Danby eyed him keenly and wistfully. “Are you laughing at me?” he asked. “Me?”
“Laffin’? Why, you’d make an old sow laff.”
“You amaze me,” said Danby. He gave the man another shilling. “Get further drinks on your way back. You’re—you’re a pink pill for pale people, old boy.”
“Ah must go,” said Pippard reluctantly.
“Yes, you trudge off to the old woman and get your dinner. I’ll drink your health in a glass of water and a tabloid.”
Pippard got into his coat and re-lit a short black clay.

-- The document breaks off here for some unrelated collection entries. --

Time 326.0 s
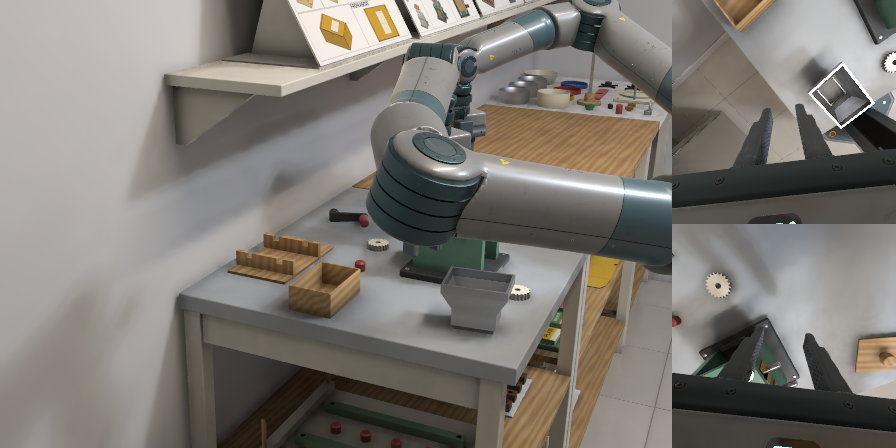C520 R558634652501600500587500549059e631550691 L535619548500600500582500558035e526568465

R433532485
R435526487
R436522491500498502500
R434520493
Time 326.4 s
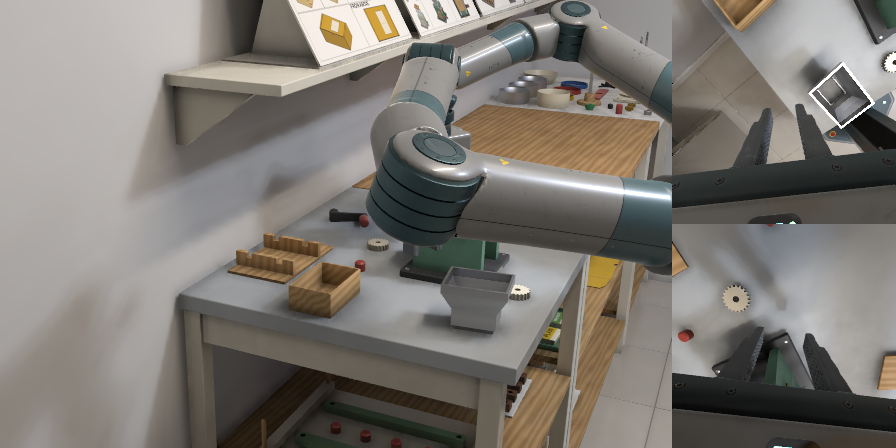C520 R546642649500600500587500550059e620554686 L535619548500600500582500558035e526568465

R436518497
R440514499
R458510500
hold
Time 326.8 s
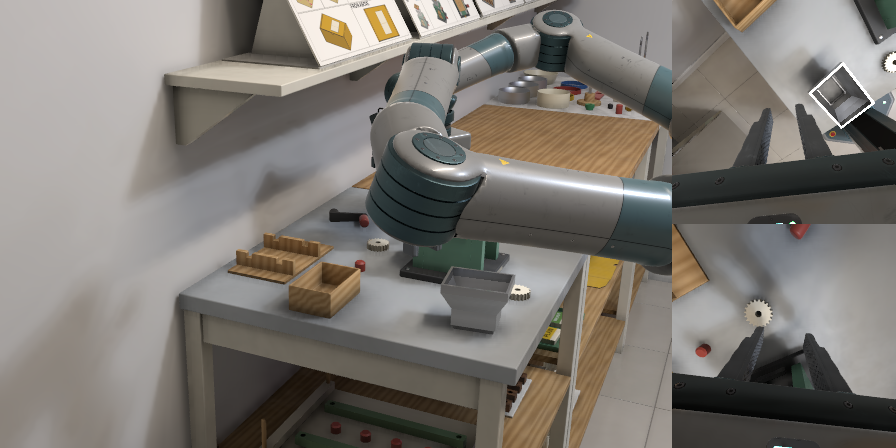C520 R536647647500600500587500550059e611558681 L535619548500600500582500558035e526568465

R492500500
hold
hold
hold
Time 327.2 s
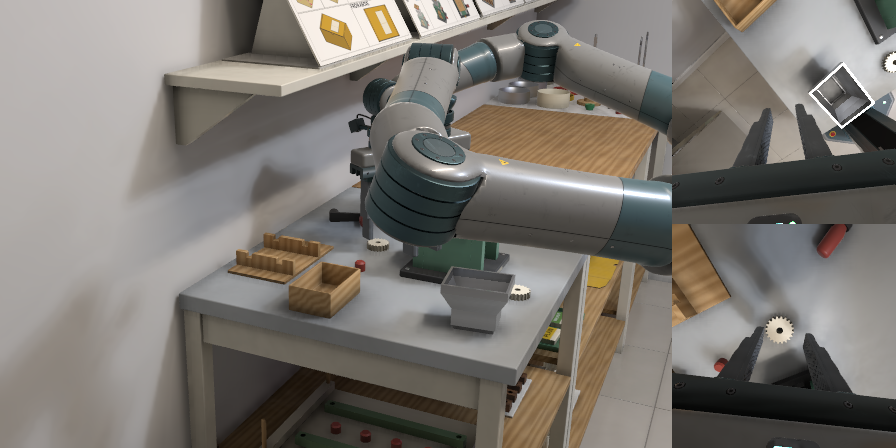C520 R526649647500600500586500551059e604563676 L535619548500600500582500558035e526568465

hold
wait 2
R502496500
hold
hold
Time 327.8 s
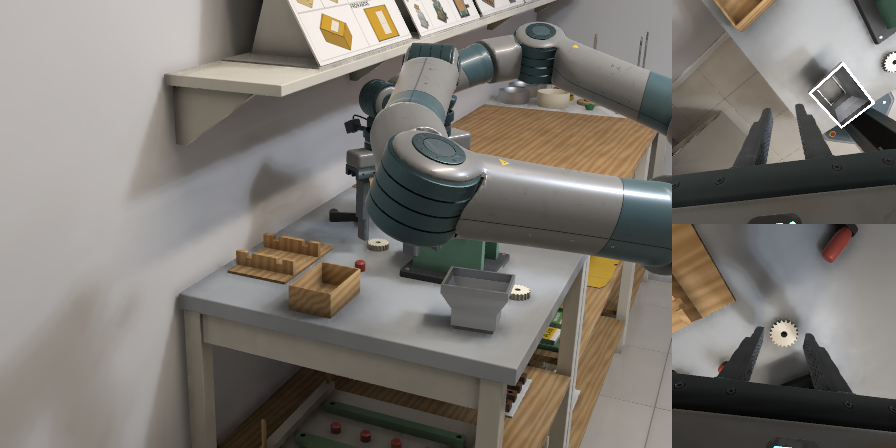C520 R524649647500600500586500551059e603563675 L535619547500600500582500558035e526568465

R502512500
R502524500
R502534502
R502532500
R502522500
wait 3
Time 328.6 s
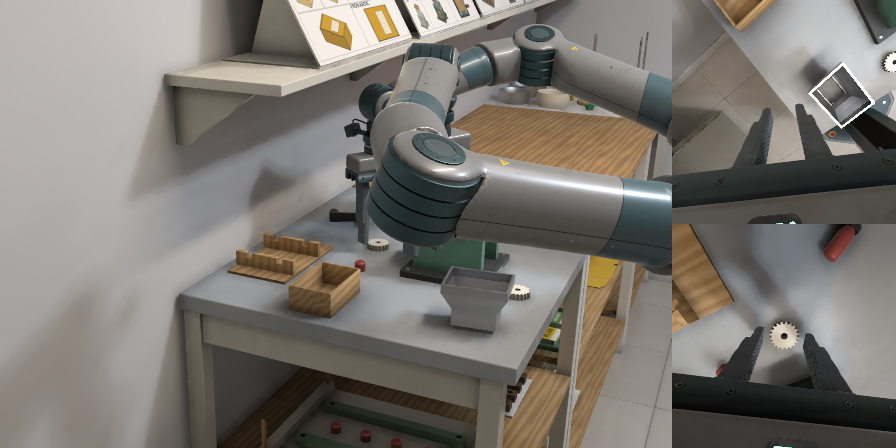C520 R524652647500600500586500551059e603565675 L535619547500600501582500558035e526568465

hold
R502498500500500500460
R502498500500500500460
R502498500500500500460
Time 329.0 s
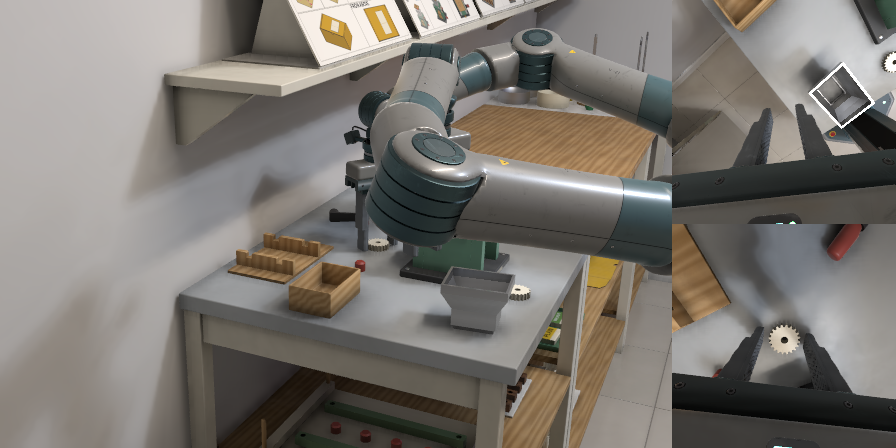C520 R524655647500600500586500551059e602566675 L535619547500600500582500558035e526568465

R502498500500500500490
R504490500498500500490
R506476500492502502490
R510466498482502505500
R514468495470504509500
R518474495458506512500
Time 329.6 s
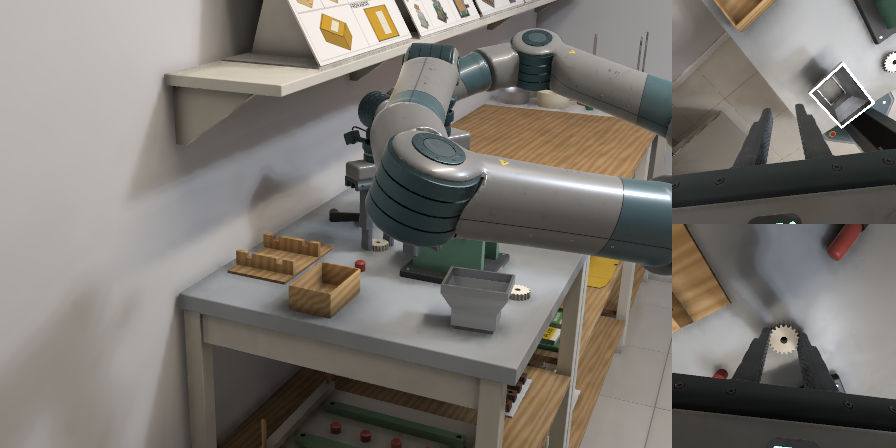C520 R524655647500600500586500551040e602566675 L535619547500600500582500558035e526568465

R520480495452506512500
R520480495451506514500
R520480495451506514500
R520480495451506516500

“Well, good day, and thankee.”
“Good day, and thank you.” Danby held out his hand. It was thin and pale. It was grasped and shaken monstrously. “That’s right—hurt it. Go on; hurt it. You make me feel almost manly.... Good day and good luck! My love to the old woman and the kids, and the rabbit, and the old dog, and granny.”
Laughing again, the big man marched off, made small work of the gate, and trudged away. Danby followed him up to the gate, and stood watching him curiously and admiringly, and as he watched he spoke his thoughts aloud.
“Good day, giant,” he said. “Good day, simple son of the soil, who eats hearty, drinks like a fish, and digests everything. Good-bye, man who knows nothing, and doesn’t want to know anything. I’d give ten years of my life for five of yours any day. Well, well.”